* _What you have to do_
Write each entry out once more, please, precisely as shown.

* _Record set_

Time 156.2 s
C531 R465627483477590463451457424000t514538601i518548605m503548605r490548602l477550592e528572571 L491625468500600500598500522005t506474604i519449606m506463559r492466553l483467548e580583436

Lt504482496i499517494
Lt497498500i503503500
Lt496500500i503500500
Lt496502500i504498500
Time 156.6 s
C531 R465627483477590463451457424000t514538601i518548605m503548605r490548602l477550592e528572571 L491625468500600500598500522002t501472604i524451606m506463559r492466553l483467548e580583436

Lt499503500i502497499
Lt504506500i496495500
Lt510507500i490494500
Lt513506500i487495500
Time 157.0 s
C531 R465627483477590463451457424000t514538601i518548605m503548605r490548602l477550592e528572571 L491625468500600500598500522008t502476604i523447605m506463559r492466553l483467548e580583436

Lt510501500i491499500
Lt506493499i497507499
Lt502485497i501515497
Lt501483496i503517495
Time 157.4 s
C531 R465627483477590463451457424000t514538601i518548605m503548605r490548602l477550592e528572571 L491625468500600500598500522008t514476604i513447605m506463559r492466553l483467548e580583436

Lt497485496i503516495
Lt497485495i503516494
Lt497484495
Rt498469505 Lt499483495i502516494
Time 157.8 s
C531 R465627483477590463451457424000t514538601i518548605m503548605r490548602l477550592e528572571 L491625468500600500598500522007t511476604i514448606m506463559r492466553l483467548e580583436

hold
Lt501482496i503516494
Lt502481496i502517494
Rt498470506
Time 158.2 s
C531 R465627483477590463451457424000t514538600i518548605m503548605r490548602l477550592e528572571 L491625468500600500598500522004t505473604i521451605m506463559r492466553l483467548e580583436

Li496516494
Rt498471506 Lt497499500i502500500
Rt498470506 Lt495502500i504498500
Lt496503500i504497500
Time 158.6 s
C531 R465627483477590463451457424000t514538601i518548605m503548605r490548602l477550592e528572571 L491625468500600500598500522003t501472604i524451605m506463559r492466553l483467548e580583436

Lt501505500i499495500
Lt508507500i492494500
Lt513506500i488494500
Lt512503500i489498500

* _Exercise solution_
Time 156.2 s
C531 R465627483477590463451457424000t514538601i518548605m503548605r490548602l477550592e528572571 L491625468500600500598500522005t506474604i519449606m506463559r492466553l483467548e580583436

Lt504482496i499517494
Lt497498500i503503500
Lt496500500i503500500
Lt496502500i504498500
Time 156.6 s
C531 R465627483477590463451457424000t514538601i518548605m503548605r490548602l477550592e528572571 L491625468500600500598500522002t501472604i524451606m506463559r492466553l483467548e580583436

Lt499503500i502497499
Lt504506500i496495500
Lt510507500i490494500
Lt513506500i487495500
Time 157.0 s
C531 R465627483477590463451457424000t514538601i518548605m503548605r490548602l477550592e528572571 L491625468500600500598500522008t502476604i523447605m506463559r492466553l483467548e580583436

Lt510501500i491499500
Lt506493499i497507499
Lt502485497i501515497
Lt501483496i503517495
Time 157.4 s
C531 R465627483477590463451457424000t514538601i518548605m503548605r490548602l477550592e528572571 L491625468500600500598500522008t514476604i513447605m506463559r492466553l483467548e580583436

Lt497485496i503516495
Lt497485495i503516494
Lt497484495
Rt498469505 Lt499483495i502516494
Time 157.8 s
C531 R465627483477590463451457424000t514538601i518548605m503548605r490548602l477550592e528572571 L491625468500600500598500522007t511476604i514448606m506463559r492466553l483467548e580583436

hold
Lt501482496i503516494
Lt502481496i502517494
Rt498470506
Time 158.2 s
C531 R465627483477590463451457424000t514538600i518548605m503548605r490548602l477550592e528572571 L491625468500600500598500522004t505473604i521451605m506463559r492466553l483467548e580583436

Li496516494
Rt498471506 Lt497499500i502500500
Rt498470506 Lt495502500i504498500
Lt496503500i504497500
Time 158.6 s
C531 R465627483477590463451457424000t514538601i518548605m503548605r490548602l477550592e528572571 L491625468500600500598500522003t501472604i524451605m506463559r492466553l483467548e580583436

Lt501505500i499495500
Lt508507500i492494500
Lt513506500i488494500
Lt512503500i489498500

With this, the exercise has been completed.